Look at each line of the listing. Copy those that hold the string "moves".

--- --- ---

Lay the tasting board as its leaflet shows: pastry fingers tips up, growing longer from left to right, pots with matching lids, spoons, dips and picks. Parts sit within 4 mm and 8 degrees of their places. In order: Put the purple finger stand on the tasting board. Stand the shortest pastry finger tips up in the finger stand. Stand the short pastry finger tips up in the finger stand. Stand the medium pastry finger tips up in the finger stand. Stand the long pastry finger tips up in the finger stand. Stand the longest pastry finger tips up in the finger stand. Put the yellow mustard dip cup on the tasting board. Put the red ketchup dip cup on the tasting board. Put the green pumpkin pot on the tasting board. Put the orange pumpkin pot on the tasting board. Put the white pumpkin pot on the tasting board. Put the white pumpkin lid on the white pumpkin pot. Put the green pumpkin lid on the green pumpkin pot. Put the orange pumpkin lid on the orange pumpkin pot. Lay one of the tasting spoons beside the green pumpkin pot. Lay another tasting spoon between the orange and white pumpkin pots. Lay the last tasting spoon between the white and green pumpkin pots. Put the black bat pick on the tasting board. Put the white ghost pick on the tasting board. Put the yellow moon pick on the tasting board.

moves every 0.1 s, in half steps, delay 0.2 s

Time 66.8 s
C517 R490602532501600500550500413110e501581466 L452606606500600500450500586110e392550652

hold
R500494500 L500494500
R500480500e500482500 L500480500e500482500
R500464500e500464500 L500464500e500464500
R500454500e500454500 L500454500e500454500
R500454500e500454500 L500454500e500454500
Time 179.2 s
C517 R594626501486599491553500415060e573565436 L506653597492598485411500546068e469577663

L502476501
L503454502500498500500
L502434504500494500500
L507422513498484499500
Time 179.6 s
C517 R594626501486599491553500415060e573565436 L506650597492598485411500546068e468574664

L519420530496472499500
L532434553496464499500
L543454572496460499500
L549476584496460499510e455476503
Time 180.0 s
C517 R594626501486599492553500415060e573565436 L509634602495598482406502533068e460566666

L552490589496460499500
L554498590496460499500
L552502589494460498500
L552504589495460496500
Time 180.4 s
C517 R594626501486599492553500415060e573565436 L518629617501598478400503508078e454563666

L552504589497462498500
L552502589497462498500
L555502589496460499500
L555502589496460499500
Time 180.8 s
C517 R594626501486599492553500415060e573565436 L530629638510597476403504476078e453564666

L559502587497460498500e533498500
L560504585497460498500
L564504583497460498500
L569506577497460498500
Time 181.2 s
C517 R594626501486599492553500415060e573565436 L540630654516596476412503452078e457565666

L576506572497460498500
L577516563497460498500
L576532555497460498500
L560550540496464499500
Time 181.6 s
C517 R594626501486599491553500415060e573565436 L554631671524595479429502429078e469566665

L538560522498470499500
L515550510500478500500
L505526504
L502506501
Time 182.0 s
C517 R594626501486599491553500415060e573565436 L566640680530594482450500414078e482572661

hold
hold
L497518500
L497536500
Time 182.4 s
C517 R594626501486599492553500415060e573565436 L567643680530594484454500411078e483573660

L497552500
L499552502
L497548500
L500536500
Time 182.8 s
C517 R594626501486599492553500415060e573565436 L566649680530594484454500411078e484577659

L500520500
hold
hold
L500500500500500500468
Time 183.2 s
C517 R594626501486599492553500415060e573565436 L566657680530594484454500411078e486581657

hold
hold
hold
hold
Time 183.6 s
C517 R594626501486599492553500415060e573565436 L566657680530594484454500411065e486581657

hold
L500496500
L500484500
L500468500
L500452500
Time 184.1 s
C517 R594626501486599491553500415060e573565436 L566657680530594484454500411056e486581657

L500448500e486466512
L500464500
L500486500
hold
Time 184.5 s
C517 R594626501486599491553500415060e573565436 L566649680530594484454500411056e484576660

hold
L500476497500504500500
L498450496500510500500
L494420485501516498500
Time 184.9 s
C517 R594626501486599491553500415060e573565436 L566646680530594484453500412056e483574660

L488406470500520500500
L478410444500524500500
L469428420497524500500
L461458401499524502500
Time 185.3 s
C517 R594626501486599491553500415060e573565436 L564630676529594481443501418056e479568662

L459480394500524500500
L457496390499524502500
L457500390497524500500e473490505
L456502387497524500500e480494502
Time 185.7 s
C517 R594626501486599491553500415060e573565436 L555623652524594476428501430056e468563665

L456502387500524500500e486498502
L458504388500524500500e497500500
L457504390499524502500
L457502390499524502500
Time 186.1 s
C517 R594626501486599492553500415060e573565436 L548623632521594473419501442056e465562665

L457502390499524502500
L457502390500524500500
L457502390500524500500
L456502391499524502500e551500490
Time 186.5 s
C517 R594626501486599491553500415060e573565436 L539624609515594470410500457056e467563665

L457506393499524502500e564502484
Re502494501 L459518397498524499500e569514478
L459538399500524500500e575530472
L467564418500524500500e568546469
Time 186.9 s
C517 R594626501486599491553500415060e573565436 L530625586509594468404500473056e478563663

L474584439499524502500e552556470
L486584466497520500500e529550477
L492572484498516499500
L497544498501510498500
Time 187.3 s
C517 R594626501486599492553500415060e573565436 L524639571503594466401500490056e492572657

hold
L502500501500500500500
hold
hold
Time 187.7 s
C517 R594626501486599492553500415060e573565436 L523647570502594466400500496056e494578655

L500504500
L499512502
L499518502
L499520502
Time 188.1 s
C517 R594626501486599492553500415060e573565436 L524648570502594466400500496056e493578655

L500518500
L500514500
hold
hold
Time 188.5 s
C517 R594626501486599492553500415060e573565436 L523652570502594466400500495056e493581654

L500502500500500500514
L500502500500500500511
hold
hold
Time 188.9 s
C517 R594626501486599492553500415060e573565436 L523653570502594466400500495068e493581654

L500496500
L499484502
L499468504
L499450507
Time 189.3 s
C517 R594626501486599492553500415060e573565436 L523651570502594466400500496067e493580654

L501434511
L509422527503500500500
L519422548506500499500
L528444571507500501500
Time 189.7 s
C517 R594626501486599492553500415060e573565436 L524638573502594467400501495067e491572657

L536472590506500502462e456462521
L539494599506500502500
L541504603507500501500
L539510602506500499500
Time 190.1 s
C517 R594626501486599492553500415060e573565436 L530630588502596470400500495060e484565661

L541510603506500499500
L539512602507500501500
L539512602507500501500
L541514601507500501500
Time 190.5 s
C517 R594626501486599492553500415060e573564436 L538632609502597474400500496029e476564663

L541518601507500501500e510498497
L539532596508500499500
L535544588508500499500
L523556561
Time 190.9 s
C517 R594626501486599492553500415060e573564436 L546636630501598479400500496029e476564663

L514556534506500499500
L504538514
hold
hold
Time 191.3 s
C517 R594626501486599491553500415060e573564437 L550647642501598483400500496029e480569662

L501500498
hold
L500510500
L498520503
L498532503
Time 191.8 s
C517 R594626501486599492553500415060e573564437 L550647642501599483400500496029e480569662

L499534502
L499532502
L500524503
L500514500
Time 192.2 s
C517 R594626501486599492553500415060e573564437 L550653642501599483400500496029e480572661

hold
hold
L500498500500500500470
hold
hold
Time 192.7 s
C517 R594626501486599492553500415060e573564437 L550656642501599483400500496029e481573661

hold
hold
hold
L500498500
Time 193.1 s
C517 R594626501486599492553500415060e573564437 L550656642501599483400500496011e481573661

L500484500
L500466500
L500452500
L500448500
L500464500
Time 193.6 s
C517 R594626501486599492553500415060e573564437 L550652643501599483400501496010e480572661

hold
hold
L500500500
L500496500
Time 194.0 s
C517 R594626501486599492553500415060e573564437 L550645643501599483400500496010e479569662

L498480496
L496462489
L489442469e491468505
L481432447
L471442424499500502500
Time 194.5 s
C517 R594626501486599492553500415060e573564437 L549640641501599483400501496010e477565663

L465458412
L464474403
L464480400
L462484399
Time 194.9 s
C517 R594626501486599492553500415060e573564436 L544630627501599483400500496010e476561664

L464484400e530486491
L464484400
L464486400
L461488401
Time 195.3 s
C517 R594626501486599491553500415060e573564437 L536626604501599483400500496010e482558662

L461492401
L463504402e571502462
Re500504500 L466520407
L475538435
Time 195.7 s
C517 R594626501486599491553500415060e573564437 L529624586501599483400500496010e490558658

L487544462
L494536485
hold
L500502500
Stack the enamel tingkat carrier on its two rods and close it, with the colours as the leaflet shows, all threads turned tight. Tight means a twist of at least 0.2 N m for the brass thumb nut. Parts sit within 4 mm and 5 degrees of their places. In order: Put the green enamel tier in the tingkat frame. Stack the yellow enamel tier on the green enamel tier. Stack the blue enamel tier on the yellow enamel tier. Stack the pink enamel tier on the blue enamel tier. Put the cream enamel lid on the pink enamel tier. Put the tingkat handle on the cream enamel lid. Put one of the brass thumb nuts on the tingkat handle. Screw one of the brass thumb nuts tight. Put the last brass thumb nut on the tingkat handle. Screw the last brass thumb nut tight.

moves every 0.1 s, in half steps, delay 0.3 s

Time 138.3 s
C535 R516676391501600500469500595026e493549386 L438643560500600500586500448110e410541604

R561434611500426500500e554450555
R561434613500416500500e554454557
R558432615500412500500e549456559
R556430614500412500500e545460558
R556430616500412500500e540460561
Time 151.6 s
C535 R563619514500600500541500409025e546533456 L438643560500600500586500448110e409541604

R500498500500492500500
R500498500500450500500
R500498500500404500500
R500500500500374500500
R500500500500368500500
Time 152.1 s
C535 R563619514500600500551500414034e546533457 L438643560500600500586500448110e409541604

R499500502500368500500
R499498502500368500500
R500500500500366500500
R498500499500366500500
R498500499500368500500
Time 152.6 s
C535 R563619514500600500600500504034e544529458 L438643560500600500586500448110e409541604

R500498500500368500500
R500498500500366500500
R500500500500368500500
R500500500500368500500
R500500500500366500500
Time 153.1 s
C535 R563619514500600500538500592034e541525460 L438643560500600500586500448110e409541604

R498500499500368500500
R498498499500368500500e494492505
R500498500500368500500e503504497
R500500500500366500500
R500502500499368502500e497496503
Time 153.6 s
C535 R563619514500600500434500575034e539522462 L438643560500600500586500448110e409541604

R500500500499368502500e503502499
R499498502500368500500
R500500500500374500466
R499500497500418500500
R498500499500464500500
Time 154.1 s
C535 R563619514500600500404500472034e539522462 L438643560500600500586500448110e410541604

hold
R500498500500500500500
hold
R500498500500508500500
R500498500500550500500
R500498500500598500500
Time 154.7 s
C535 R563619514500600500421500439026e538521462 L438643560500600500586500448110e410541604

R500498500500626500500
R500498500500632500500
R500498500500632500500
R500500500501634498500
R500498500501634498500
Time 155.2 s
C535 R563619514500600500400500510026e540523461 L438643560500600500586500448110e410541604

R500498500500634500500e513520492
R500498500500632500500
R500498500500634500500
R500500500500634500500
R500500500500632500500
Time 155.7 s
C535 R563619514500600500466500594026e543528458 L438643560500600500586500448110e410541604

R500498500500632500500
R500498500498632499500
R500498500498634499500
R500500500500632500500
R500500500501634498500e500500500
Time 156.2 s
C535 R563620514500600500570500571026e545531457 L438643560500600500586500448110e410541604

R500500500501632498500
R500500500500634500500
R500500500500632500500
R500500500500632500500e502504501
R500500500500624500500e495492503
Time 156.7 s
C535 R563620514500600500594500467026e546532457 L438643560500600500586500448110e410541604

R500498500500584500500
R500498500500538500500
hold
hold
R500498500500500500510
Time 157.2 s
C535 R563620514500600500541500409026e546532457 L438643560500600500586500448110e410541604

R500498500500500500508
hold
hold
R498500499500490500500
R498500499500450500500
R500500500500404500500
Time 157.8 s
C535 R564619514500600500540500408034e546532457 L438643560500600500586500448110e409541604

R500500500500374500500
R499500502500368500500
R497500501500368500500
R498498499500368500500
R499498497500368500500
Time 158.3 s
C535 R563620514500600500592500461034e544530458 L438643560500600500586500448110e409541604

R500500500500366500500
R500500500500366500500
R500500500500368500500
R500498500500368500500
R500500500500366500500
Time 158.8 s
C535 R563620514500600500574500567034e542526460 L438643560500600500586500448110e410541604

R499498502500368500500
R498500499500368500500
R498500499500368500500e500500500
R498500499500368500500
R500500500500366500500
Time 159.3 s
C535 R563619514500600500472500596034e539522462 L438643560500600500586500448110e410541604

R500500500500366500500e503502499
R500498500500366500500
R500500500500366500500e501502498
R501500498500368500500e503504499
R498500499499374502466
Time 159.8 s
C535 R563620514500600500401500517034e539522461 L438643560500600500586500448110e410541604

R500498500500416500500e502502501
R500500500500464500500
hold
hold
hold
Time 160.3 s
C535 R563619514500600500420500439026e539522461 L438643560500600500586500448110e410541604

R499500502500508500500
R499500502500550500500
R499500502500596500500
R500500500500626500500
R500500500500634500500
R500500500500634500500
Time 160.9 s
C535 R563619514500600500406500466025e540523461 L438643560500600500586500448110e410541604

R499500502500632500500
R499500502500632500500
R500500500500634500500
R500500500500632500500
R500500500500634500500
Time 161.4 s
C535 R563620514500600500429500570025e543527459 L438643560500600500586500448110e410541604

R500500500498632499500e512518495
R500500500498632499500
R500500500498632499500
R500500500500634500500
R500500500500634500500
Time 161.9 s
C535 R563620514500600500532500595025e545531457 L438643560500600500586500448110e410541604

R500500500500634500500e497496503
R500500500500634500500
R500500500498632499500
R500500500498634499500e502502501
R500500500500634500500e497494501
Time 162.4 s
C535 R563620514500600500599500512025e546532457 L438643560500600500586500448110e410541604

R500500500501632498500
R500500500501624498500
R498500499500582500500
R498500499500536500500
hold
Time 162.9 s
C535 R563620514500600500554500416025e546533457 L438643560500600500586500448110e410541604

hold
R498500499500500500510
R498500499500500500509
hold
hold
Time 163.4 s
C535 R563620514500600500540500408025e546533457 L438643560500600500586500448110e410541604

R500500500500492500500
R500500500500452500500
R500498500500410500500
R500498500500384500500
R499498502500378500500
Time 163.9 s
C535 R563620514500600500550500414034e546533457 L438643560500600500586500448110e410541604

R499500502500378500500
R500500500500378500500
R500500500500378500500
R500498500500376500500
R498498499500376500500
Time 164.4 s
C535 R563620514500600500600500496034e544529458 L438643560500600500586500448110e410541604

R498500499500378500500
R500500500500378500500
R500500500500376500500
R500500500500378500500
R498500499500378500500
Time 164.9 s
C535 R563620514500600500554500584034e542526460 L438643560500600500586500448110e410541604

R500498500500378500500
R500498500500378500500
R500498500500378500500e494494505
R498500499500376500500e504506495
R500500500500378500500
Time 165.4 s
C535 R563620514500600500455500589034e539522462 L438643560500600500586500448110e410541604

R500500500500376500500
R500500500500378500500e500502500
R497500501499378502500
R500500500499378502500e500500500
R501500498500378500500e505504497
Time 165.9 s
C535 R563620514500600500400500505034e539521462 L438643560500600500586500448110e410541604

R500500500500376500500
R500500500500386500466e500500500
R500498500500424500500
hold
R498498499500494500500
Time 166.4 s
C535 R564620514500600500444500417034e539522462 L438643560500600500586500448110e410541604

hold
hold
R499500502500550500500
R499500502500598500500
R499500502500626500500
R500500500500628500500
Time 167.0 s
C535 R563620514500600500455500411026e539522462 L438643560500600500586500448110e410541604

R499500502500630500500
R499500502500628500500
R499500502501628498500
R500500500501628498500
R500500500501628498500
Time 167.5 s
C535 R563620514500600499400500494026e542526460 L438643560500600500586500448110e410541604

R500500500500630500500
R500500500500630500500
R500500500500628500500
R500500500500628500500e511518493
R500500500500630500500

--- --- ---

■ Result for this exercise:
moves every 0.1 s, in half steps, delay 0.2 s
moves every 0.1 s, in half steps, delay 0.3 s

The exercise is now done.